Assignment one Square Mile

In our earliest years we know a patch of ground in a detail we will never know anywhere again – site of discovery and putting names to things – people and places – working with difference and similitude – favourite places, places to avoid – neighbours and their habits, gestures and stories – textures, smells – also of play, imagination, experiment – finding the best location for doing things – creating worlds under our own control, fantasy landscapes.

(Professor Mike Pearson)

Photographers and artists have always found inspiration in their immediate location. There is a concept within Welsh culture called Y Filltir Sgwâr (the ‘Square Mile’), which is described above by Professor Mike Pearson and refers to the intimate connection between people and their childhood surroundings. Use this as the starting point for your first assignment.

Brief

Make a series of between 6 and 12 photographs that responds to the concept of the ‘Square Mile’. Use this as an opportunity to take a fresh and experimental look at your surroundings. You may wish to re-trace your steps to places that you know very well, examining how they might have changed; or, particularly if you’re in a new environment, you may wish to use photography to explore your surroundings and meet some of the people around you.

You may wish to explore the concept of Y Filltir Sgwâr further, or you may deviate from this. Decide whether to focus on urban space or the natural environment.

You’ll need to shoot many more than 12 photographs for this assignment from which you’ll make your final edit. You should try to make your final set of photographs ‘sit’ together as a series. Don’t necessarily think about making a number of individual pictures, but rather a set of photographs that complement one another and collectively communicate your idea. Title your photographs or write short captions if you feel this is appropriate and would benefit the viewer.

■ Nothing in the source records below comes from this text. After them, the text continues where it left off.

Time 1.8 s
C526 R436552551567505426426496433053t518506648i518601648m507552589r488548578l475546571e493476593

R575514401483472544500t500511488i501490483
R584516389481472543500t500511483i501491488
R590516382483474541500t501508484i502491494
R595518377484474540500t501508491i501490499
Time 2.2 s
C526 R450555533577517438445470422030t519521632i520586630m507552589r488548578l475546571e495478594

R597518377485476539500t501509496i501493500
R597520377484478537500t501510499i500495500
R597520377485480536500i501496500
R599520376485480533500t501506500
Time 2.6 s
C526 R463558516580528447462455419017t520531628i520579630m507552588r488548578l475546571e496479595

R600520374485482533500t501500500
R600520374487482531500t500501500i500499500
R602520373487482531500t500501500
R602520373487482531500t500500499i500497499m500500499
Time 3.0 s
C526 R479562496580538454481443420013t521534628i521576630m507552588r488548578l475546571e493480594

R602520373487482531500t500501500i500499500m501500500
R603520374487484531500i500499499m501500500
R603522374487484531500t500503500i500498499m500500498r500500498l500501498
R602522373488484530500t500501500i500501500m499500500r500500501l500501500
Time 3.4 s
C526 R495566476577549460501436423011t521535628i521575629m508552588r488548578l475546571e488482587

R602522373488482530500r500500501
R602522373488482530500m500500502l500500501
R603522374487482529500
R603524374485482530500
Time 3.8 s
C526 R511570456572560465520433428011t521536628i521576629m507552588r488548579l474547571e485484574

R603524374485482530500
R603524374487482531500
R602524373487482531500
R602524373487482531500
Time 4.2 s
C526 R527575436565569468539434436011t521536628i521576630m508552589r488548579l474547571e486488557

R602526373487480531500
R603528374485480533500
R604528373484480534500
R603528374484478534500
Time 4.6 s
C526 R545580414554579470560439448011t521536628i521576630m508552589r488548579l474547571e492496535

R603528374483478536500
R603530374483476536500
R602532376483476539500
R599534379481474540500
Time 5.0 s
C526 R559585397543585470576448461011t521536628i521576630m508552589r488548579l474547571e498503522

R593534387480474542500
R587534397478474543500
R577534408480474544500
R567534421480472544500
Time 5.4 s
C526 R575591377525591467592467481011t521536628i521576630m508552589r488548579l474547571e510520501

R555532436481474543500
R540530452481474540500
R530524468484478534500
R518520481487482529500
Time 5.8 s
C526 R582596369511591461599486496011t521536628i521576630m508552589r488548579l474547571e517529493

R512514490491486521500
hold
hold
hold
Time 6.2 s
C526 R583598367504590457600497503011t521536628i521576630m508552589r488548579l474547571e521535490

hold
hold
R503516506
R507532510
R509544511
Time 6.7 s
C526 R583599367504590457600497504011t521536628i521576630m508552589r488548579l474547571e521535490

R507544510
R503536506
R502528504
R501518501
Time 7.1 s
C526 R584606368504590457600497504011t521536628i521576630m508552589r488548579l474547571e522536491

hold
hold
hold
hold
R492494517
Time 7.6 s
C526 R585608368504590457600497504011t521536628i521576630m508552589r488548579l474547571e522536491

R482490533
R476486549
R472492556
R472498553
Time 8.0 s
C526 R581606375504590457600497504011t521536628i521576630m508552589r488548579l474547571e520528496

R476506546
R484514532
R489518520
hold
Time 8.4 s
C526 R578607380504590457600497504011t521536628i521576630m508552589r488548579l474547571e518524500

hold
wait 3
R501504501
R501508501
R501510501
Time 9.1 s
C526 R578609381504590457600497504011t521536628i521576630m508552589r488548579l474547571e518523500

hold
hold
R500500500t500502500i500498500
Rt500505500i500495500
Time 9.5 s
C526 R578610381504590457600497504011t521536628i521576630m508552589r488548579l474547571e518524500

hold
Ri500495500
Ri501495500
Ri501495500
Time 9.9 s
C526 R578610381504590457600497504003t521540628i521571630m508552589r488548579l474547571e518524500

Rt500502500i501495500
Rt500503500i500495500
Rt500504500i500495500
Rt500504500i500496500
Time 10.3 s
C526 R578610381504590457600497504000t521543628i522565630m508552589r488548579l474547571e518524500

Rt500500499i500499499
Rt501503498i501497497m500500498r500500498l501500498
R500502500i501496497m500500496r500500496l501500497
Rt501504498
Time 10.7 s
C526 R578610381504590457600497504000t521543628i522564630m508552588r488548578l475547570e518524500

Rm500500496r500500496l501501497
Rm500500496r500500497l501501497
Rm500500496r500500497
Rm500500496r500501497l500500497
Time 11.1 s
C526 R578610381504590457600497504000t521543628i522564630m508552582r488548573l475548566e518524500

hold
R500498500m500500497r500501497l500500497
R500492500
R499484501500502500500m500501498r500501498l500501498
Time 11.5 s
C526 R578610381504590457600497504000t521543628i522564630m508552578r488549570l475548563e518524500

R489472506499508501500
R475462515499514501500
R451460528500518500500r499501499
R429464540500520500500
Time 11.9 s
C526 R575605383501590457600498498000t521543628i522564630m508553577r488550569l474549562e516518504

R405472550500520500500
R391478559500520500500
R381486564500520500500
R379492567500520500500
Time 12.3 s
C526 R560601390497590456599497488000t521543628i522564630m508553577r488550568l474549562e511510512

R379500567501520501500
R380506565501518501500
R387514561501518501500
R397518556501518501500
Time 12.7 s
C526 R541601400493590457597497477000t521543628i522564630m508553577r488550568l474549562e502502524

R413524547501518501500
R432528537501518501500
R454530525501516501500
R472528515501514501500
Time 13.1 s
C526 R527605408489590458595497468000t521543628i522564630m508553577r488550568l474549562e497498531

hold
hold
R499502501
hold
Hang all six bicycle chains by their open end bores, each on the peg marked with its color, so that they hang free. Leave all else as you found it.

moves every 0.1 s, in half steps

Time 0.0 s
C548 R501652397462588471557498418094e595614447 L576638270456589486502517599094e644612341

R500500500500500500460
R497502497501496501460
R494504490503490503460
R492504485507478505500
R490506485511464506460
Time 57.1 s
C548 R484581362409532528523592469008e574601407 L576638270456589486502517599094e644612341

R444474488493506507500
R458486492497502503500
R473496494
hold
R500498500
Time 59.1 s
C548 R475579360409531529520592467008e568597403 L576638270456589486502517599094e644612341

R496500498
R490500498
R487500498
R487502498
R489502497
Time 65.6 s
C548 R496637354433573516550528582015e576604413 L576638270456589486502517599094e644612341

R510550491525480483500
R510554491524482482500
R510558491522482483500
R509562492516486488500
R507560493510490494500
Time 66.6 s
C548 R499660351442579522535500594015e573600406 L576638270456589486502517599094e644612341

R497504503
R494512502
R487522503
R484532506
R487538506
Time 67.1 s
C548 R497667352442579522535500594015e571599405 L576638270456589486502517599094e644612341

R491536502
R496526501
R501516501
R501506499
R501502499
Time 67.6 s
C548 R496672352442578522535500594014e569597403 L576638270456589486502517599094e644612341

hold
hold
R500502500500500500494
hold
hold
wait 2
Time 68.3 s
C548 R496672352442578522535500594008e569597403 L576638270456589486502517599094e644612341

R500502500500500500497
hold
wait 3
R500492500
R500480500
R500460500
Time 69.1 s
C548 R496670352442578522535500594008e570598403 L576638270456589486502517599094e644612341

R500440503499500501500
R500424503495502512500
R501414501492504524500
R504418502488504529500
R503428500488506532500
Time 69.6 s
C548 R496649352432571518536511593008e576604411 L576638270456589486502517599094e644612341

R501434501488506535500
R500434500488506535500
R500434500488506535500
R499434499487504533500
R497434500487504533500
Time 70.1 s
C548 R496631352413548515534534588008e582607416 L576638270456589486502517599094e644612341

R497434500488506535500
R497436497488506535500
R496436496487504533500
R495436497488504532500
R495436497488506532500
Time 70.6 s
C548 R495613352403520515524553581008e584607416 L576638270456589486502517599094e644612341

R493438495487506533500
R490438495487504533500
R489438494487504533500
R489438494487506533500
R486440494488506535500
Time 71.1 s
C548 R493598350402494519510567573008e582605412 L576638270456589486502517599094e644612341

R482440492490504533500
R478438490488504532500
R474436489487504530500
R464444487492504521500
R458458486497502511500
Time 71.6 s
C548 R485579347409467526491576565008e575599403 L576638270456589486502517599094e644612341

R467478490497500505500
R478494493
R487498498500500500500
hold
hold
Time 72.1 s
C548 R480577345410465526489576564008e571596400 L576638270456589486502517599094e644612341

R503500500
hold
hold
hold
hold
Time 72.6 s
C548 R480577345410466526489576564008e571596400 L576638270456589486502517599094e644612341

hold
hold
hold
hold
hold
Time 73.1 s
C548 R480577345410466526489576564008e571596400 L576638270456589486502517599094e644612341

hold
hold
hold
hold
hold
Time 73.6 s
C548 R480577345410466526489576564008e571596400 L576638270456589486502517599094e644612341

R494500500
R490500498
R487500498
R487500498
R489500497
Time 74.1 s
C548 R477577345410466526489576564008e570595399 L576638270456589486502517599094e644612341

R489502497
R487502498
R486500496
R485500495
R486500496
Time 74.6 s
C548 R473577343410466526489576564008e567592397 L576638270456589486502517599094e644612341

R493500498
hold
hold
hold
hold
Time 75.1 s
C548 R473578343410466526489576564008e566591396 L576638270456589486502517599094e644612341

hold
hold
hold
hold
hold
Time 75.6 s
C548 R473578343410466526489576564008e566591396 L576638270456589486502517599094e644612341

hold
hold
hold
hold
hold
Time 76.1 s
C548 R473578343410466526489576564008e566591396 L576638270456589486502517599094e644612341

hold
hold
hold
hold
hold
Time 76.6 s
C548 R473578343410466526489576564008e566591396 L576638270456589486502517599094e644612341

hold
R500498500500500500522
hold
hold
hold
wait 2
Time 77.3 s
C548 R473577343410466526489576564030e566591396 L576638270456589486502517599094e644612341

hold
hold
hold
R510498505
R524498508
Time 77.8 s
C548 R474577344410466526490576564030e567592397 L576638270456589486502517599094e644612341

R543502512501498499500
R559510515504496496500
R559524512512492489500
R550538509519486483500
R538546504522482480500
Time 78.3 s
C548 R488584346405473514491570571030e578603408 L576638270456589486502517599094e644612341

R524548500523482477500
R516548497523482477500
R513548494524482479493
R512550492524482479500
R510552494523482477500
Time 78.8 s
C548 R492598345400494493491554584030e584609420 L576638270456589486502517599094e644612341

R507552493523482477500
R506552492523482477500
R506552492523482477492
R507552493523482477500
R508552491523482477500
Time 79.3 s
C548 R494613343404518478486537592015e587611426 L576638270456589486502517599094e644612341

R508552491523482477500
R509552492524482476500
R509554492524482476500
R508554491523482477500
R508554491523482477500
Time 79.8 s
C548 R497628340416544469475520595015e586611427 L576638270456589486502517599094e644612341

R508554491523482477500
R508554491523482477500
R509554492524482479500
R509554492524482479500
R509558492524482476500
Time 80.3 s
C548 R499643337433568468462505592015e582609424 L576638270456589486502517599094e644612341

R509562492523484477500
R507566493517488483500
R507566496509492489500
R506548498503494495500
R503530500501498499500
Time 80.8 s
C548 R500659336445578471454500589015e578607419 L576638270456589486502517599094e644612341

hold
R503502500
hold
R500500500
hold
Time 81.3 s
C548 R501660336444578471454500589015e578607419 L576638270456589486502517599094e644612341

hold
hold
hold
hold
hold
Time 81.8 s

However you choose to approach this assignment, it should communicate something about you: your interests, motivations, and your ambitions for your photography. Think of it as a way to introduce yourself to your tutor. There’s no ‘right’ or ‘wrong’ way to respond to this brief, as long as you try to push yourself out of your comfort zone in terms of subject matter; try out new approaches rather than sticking to what you think you’re most successful at.

As research for this assignment, look at the work of two photographers and note down your responses.

Dan Holdsworth http://www.danholdsworth.com

  • Why do you think he often works at night? Is it because there’s less people and traffic about to clutter the view? Is it because of the effect of light in a long exposure and the sense of artificiality or ‘strangeness’ that brings to the image?
  • What happens to your interpretation when the views are distant, wide and the main emphasis is on the forms of the man-made landscape?
  • Is there a sense that these images are both objective (because you are looking out at the world) and subjective (because they seem to deliberately conjure up a mood)?

Tom Hunter http://www.tomhunter.org/gallery/

  • Look at the two series Life and Death in Hackney and Unheralded Stories.
  • Do you notice the connection between the people and their surroundings? How does Hunter achieve this?
  • What kinds of places are these photographs set in? Are they exotic, special or ordinary, everyday places?
  • There’s something ‘mythical’ and yet also ‘everyday’ about Hunter’s pictures. Look carefully at one or two images and try to pick out the features that suggest these two different qualities.

Send your images to your tutor.

The format for your images should be: 1500 pixels along the longest edge, Adobe (1998) colour profile, RGB JPEGs.

Include a digital contact sheet (no more than 36 images per page) of all of the photographs you shot for this assignment. Also answer a written analysis of no more than 500 words (in Microsoft Word or PDF format), answering  these questions:

  • What was your initial response to the brief and what ideas did you have for how to complete it?
  • What have you learned from the two photographers you looked at, plus any other photographers you sought inspiration from? How did they influence your work on this assignment?
  • What was your technical approach to the assignment? And what techniques did you use to make it?
  • What’s your opinion on how you did? Are you satisfied? Are there any areas you’d like to improve?

If you prefer to submit prints, you can post them (no larger than A4 size) to your tutor with your contact sheet and written analysis. Make sure they’re labelled with your name, student number and the assignment number

FINALLY…

It’s important you try to complete this assignment as soon as possible. Your tutor will use your assignment to get a rough sense of your current level of technical, visual, analytical and creative skills. While you should commit to the assignment and pursue an idea that interests you, it primarily has a diagnostic purpose so don’t labour it.